Горящие глаза черепов следили за ней. Все мысли исчезли, Младина не знала, что делать – поздороваться, попросить позволения войти?
И когда страх ее и неуверенность достигли высшей точки, что-то вдруг изменилось – они отхлынули, будто волна, и Младина ощутила полное спокойствие. Огни в глазах черепов стали таять, сами черепа и колья тына будто отступили во мрак, и она уже не видела, а есть ли они впереди. Боясь, что в кромешной тьме потеряет ворота, Младина сделала несколько быстрых шагов, протянула руки… и вместо пустоты воротного проема пальцы уперлись в прохладную шероховатую доску.

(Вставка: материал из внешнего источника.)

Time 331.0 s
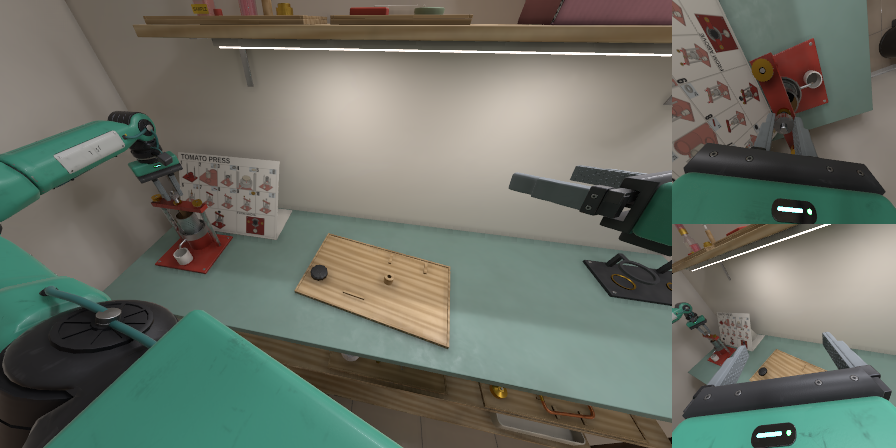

Не понимая, что это такое, она стала шарить по доске, пока не наткнулась на изогнутый сук. Положив на него ладонь, она толкнула – доска подалась, это оказалась дверь. Младина шагнула в сени.
– Кто там? – раздался спереди удивленный, но знакомый голос.
Послышался легкий шум, потом скрип. Впереди обозначилась светлая щель, и Младина увидела еще один дверной проем – из сеней в саму избу. На пороге стояла женщина, и гостья узнала Угляну.